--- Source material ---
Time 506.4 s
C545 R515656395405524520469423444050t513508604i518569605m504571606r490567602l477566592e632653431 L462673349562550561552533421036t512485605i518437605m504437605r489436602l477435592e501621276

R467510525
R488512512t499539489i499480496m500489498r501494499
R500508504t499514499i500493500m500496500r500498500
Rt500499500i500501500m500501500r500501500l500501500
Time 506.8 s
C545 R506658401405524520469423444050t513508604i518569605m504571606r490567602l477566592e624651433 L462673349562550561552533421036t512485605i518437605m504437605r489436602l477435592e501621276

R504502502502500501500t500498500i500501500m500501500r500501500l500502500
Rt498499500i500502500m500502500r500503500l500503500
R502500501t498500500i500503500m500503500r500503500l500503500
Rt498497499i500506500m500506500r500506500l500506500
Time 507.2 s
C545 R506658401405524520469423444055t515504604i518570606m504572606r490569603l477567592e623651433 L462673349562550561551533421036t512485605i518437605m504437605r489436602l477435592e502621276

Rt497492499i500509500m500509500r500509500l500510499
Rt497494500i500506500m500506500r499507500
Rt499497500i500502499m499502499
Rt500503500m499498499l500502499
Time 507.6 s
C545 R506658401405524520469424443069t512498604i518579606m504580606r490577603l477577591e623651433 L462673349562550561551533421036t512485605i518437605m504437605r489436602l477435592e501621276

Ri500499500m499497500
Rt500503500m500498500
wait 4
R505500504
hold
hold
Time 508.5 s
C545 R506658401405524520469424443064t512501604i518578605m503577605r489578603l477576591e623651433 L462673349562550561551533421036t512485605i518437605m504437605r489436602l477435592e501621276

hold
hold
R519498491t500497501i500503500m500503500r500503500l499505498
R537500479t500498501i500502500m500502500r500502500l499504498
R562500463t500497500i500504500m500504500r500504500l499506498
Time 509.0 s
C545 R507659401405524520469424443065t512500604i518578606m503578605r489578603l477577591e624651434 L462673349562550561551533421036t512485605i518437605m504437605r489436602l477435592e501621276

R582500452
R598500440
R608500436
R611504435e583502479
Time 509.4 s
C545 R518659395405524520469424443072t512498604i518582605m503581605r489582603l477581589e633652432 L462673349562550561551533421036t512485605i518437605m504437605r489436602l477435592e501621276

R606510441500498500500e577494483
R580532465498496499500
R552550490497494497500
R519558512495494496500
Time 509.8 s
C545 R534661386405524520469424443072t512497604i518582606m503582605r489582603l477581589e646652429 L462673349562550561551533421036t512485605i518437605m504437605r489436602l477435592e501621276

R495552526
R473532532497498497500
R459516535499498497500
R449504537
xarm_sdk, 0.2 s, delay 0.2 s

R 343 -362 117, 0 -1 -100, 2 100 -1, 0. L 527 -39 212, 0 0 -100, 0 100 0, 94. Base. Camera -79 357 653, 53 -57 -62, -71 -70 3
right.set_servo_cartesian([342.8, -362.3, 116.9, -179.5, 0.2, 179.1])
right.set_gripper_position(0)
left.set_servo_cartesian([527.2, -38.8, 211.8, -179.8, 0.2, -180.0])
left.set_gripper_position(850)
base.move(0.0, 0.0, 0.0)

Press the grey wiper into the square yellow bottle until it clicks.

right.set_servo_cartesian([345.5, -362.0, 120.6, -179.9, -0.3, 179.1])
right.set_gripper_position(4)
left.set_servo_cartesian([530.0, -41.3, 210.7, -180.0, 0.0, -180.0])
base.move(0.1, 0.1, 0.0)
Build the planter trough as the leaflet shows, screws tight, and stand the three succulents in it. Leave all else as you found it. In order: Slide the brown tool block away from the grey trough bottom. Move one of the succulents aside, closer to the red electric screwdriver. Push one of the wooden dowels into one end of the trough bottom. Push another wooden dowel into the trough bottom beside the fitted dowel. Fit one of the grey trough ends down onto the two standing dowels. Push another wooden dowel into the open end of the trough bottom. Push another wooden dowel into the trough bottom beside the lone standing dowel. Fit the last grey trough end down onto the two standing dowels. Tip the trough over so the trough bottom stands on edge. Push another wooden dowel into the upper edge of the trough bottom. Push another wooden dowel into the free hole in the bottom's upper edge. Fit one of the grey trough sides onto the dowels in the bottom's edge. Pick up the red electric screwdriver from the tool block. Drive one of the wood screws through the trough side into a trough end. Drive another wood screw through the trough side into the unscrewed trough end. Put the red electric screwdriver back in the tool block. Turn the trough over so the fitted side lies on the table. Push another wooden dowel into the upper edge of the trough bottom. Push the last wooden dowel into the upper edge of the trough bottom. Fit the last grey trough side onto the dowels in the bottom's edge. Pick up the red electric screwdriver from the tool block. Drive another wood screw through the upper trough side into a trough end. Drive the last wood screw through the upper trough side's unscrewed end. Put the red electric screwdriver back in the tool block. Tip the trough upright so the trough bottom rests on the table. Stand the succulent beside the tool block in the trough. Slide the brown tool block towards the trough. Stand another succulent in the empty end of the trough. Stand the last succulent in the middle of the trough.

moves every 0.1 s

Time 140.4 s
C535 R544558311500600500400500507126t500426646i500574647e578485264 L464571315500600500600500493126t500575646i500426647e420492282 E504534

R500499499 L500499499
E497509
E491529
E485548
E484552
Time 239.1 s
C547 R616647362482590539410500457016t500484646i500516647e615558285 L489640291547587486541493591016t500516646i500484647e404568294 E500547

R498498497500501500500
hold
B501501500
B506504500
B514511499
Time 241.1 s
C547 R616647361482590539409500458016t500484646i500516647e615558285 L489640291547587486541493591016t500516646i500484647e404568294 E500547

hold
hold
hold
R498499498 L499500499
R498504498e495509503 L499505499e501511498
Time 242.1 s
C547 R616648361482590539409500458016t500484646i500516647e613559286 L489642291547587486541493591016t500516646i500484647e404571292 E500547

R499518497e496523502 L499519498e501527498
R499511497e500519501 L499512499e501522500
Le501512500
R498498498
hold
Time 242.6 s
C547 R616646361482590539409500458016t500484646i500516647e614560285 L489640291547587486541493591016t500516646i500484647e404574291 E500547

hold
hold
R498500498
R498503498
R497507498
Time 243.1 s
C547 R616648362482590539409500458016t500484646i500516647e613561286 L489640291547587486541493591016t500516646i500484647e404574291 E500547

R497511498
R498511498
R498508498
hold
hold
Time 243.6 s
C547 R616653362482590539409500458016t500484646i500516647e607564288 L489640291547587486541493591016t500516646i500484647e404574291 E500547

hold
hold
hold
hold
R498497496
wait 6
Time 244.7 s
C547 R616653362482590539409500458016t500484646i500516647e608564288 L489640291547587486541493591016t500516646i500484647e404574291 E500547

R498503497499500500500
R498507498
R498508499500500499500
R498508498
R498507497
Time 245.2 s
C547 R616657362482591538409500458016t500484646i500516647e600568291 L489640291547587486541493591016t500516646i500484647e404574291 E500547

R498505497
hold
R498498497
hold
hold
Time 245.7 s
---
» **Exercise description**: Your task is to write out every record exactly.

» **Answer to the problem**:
Time 506.4 s
C545 R515656395405524520469423444050t513508604i518569605m504571606r490567602l477566592e632653431 L462673349562550561552533421036t512485605i518437605m504437605r489436602l477435592e501621276

R467510525
R488512512t499539489i499480496m500489498r501494499
R500508504t499514499i500493500m500496500r500498500
Rt500499500i500501500m500501500r500501500l500501500
Time 506.8 s
C545 R506658401405524520469423444050t513508604i518569605m504571606r490567602l477566592e624651433 L462673349562550561552533421036t512485605i518437605m504437605r489436602l477435592e501621276

R504502502502500501500t500498500i500501500m500501500r500501500l500502500
Rt498499500i500502500m500502500r500503500l500503500
R502500501t498500500i500503500m500503500r500503500l500503500
Rt498497499i500506500m500506500r500506500l500506500
Time 507.2 s
C545 R506658401405524520469423444055t515504604i518570606m504572606r490569603l477567592e623651433 L462673349562550561551533421036t512485605i518437605m504437605r489436602l477435592e502621276

Rt497492499i500509500m500509500r500509500l500510499
Rt497494500i500506500m500506500r499507500
Rt499497500i500502499m499502499
Rt500503500m499498499l500502499
Time 507.6 s
C545 R506658401405524520469424443069t512498604i518579606m504580606r490577603l477577591e623651433 L462673349562550561551533421036t512485605i518437605m504437605r489436602l477435592e501621276

Ri500499500m499497500
Rt500503500m500498500
wait 4
R505500504
hold
hold
Time 508.5 s
C545 R506658401405524520469424443064t512501604i518578605m503577605r489578603l477576591e623651433 L462673349562550561551533421036t512485605i518437605m504437605r489436602l477435592e501621276

hold
hold
R519498491t500497501i500503500m500503500r500503500l499505498
R537500479t500498501i500502500m500502500r500502500l499504498
R562500463t500497500i500504500m500504500r500504500l499506498
Time 509.0 s
C545 R507659401405524520469424443065t512500604i518578606m503578605r489578603l477577591e624651434 L462673349562550561551533421036t512485605i518437605m504437605r489436602l477435592e501621276

R582500452
R598500440
R608500436
R611504435e583502479
Time 509.4 s
C545 R518659395405524520469424443072t512498604i518582605m503581605r489582603l477581589e633652432 L462673349562550561551533421036t512485605i518437605m504437605r489436602l477435592e501621276

R606510441500498500500e577494483
R580532465498496499500
R552550490497494497500
R519558512495494496500
Time 509.8 s
C545 R534661386405524520469424443072t512497604i518582606m503582605r489582603l477581589e646652429 L462673349562550561551533421036t512485605i518437605m504437605r489436602l477435592e501621276

R495552526
R473532532497498497500
R459516535499498497500
R449504537
xarm_sdk, 0.2 s, delay 0.2 s

R 343 -362 117, 0 -1 -100, 2 100 -1, 0. L 527 -39 212, 0 0 -100, 0 100 0, 94. Base. Camera -79 357 653, 53 -57 -62, -71 -70 3
right.set_servo_cartesian([342.8, -362.3, 116.9, -179.5, 0.2, 179.1])
right.set_gripper_position(0)
left.set_servo_cartesian([527.2, -38.8, 211.8, -179.8, 0.2, -180.0])
left.set_gripper_position(850)
base.move(0.0, 0.0, 0.0)

Press the grey wiper into the square yellow bottle until it clicks.

right.set_servo_cartesian([345.5, -362.0, 120.6, -179.9, -0.3, 179.1])
right.set_gripper_position(4)
left.set_servo_cartesian([530.0, -41.3, 210.7, -180.0, 0.0, -180.0])
base.move(0.1, 0.1, 0.0)
Build the planter trough as the leaflet shows, screws tight, and stand the three succulents in it. Leave all else as you found it. In order: Slide the brown tool block away from the grey trough bottom. Move one of the succulents aside, closer to the red electric screwdriver. Push one of the wooden dowels into one end of the trough bottom. Push another wooden dowel into the trough bottom beside the fitted dowel. Fit one of the grey trough ends down onto the two standing dowels. Push another wooden dowel into the open end of the trough bottom. Push another wooden dowel into the trough bottom beside the lone standing dowel. Fit the last grey trough end down onto the two standing dowels. Tip the trough over so the trough bottom stands on edge. Push another wooden dowel into the upper edge of the trough bottom. Push another wooden dowel into the free hole in the bottom's upper edge. Fit one of the grey trough sides onto the dowels in the bottom's edge. Pick up the red electric screwdriver from the tool block. Drive one of the wood screws through the trough side into a trough end. Drive another wood screw through the trough side into the unscrewed trough end. Put the red electric screwdriver back in the tool block. Turn the trough over so the fitted side lies on the table. Push another wooden dowel into the upper edge of the trough bottom. Push the last wooden dowel into the upper edge of the trough bottom. Fit the last grey trough side onto the dowels in the bottom's edge. Pick up the red electric screwdriver from the tool block. Drive another wood screw through the upper trough side into a trough end. Drive the last wood screw through the upper trough side's unscrewed end. Put the red electric screwdriver back in the tool block. Tip the trough upright so the trough bottom rests on the table. Stand the succulent beside the tool block in the trough. Slide the brown tool block towards the trough. Stand another succulent in the empty end of the trough. Stand the last succulent in the middle of the trough.

moves every 0.1 s

Time 140.4 s
C535 R544558311500600500400500507126t500426646i500574647e578485264 L464571315500600500600500493126t500575646i500426647e420492282 E504534

R500499499 L500499499
E497509
E491529
E485548
E484552
Time 239.1 s
C547 R616647362482590539410500457016t500484646i500516647e615558285 L489640291547587486541493591016t500516646i500484647e404568294 E500547

R498498497500501500500
hold
B501501500
B506504500
B514511499
Time 241.1 s
C547 R616647361482590539409500458016t500484646i500516647e615558285 L489640291547587486541493591016t500516646i500484647e404568294 E500547

hold
hold
hold
R498499498 L499500499
R498504498e495509503 L499505499e501511498
Time 242.1 s
C547 R616648361482590539409500458016t500484646i500516647e613559286 L489642291547587486541493591016t500516646i500484647e404571292 E500547

R499518497e496523502 L499519498e501527498
R499511497e500519501 L499512499e501522500
Le501512500
R498498498
hold
Time 242.6 s
C547 R616646361482590539409500458016t500484646i500516647e614560285 L489640291547587486541493591016t500516646i500484647e404574291 E500547

hold
hold
R498500498
R498503498
R497507498
Time 243.1 s
C547 R616648362482590539409500458016t500484646i500516647e613561286 L489640291547587486541493591016t500516646i500484647e404574291 E500547

R497511498
R498511498
R498508498
hold
hold
Time 243.6 s
C547 R616653362482590539409500458016t500484646i500516647e607564288 L489640291547587486541493591016t500516646i500484647e404574291 E500547

hold
hold
hold
hold
R498497496
wait 6
Time 244.7 s
C547 R616653362482590539409500458016t500484646i500516647e608564288 L489640291547587486541493591016t500516646i500484647e404574291 E500547

R498503497499500500500
R498507498
R498508499500500499500
R498508498
R498507497
Time 245.2 s
C547 R616657362482591538409500458016t500484646i500516647e600568291 L489640291547587486541493591016t500516646i500484647e404574291 E500547

R498505497
hold
R498498497
hold
hold
Time 245.7 s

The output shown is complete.